A Patent Foramen Ovale (PFO) closure is a minimally invasive medical procedure designed to seal a small, flap-like opening between the two upper chambers of the heart, the right and left atria. This opening, the foramen ovale, is a remnant of the circulatory system present before birth. While most people are unaware they have a PFO, it can sometimes be linked to serious medical events. The procedure uses a specialized device delivered through a catheter to permanently block the opening, typically reducing the risk of certain complications.
What is a Patent Foramen Ovale
A Patent Foramen Ovale is an anatomical variation found in approximately one in four adults, where the foramen ovale, a flap-like opening in the atrial septum, does not completely close after birth. This opening is a necessary structure in fetal circulation, allowing blood to bypass the inactive lungs. Since a fetus receives oxygenated blood from the mother, the foramen ovale shunts blood directly from the right atrium to the left atrium.
At birth, the baby’s lungs inflate and begin to function, causing a drop in pressure on the right side of the heart and an increase in pressure on the left side. This pressure change pushes the flap, called the septum primum, against the atrial septum, sealing the opening. In most cases, this flap fuses permanently within the first few months or years of life, forming the fossa ovalis.
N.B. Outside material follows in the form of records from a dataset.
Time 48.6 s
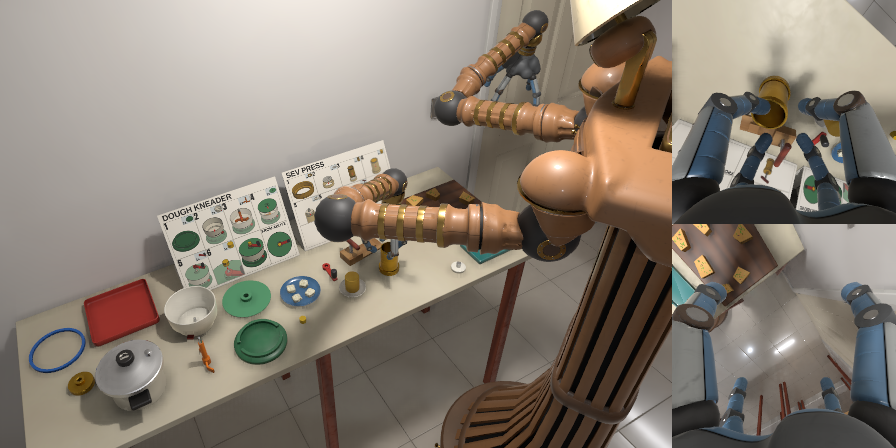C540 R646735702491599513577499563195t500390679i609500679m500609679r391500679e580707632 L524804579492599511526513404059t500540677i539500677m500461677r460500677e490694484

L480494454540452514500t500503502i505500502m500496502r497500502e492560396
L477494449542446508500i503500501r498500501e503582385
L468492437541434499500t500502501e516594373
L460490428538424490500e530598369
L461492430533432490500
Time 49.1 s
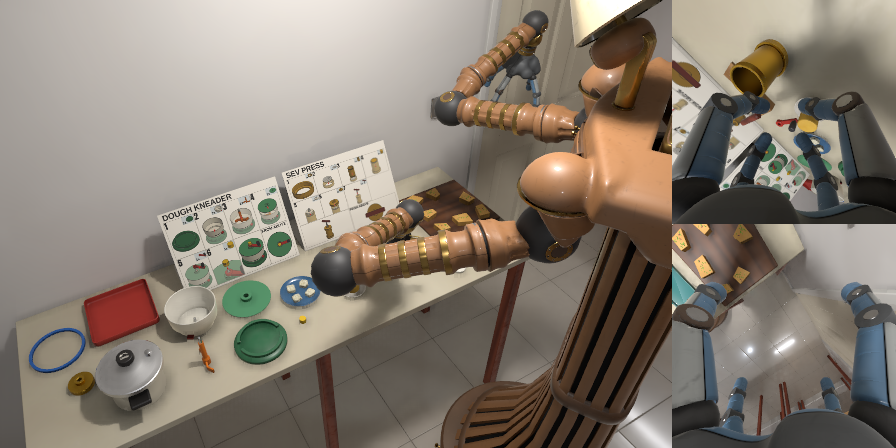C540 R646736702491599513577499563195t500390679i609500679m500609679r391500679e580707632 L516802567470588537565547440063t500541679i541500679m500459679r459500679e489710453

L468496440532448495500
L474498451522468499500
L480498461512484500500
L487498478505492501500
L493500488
The term “patent” signifies that the opening remains structurally open, allowing a connection between the two atria. This persistent opening may permit a small amount of blood to shunt from the right side of the heart to the left side, particularly during moments of increased pressure, such as coughing or straining. While the presence of a PFO is generally benign, it creates a potential pathway for blood clots to cross from the venous system directly into the arterial circulation.
When PFO Closure Becomes Necessary
The primary reason doctors consider PFO closure is for patients who have experienced a cryptogenic stroke (a stroke of unknown cause). In these cases, a blood clot may form in the venous system, travel to the right side of the heart, and pass through the PFO into the left side. This allows the clot to move to the brain and cause a stroke, a process known as a paradoxical embolism.
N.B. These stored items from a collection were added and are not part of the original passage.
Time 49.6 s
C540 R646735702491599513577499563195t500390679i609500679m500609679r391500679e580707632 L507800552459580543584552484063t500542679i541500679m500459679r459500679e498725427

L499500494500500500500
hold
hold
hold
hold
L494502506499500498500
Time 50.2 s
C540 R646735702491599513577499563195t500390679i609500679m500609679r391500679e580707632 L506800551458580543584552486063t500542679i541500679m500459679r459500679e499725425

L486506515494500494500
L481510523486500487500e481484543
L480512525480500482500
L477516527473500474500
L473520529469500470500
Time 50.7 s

Clinical trials have demonstrated that PFO closure, when combined with antiplatelet therapy, is superior to antiplatelet therapy alone in preventing recurrent strokes in selected patients, particularly those under the age of 60. The decision often involves identifying high-risk PFO features, such as a large size or an associated atrial septal aneurysm (an excessive bulging of the tissue flap). A multi-specialty team, including a neurologist and a cardiologist, evaluates the patient to rule out other causes of stroke and determine if the PFO was the source.
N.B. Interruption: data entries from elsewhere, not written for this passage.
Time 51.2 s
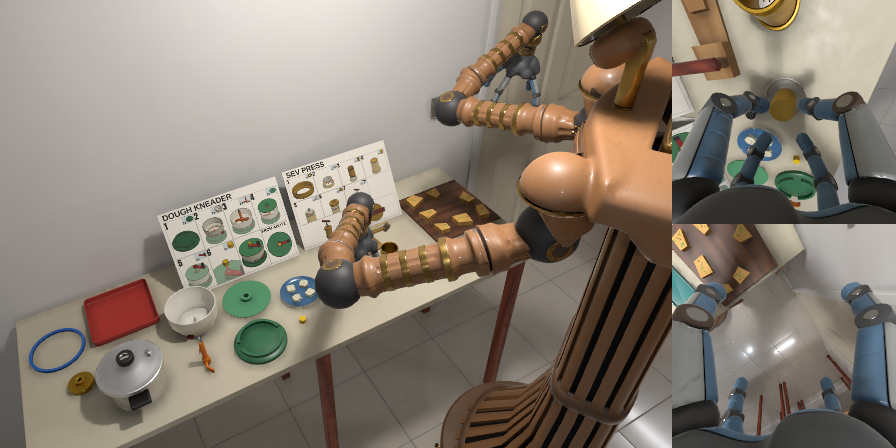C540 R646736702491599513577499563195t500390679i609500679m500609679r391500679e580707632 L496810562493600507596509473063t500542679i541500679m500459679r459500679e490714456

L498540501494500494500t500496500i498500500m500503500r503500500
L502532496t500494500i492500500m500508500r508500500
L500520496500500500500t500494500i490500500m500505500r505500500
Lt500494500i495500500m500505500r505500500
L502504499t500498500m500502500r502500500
PFO closure may also be considered for other conditions where the right-to-left shunt causes problems. It is sometimes recommended for deep-sea divers who have experienced decompression sickness, often called “the bends.” This occurs when nitrogen bubbles in the blood pass through the PFO and enter the arterial circulation. A PFO has also been linked to certain types of migraine headaches, particularly those with aura, and closure may be explored in patients with severe symptoms.
Details of the Transcatheter Closure Procedure
The PFO closure procedure is a minimally invasive, transcatheter intervention performed by an interventional cardiologist in a cardiac catheterization laboratory. The patient receives conscious sedation or general anesthesia for comfort during the procedure, which typically takes one to two hours. Access to the heart is gained by making a small incision, usually in the groin, to insert a catheter into the femoral vein.
The catheter is threaded through the vein, guided by imaging technologies like fluoroscopy (a form of X-ray) and echocardiography, until it reaches the right atrium. Once positioned, the catheter is maneuvered across the PFO and into the left atrium. A specialized closure device, often resembling a double-disc or double-umbrella shape made of a nickel-titanium alloy mesh, is delivered through the catheter.
The device is deployed so that one disc opens on the left atrial side of the septum and the other opens on the right atrial side, effectively sandwiching the PFO shut. The cardiologist confirms the precise position and stability of the device using imaging before releasing it permanently. Once secured, the catheter is withdrawn, and pressure is applied to the groin insertion site to stop bleeding.
Life After PFO Closure
Patients typically experience a short recovery period, often spending one night in the hospital for observation before discharge. Common post-procedure sensations include mild chest discomfort or a bruise at the groin insertion site, which are temporary. Patients are advised to limit strenuous activities, such as heavy lifting or vigorous exercise, for a short time to allow the access site to fully heal.
Antithrombotic medication is an important part of post-procedure care to prevent blood clots from forming on the newly placed device. Dual antiplatelet therapy, commonly involving aspirin and a drug like clopidogrel, is prescribed for a specific duration, typically ranging from one to six months. This regimen is maintained until the heart tissue naturally grows over and integrates the closure device, a process called endothelialization.
After the initial dual therapy period, patients are transitioned to a single antiplatelet medication, such as aspirin, which may be continued for several years or longer depending on their individual stroke risk factors. Follow-up imaging, typically an echocardiogram, is scheduled around six months after the procedure. This confirms that the device is securely in place and that the PFO remains successfully closed, ensuring the treatment is effective.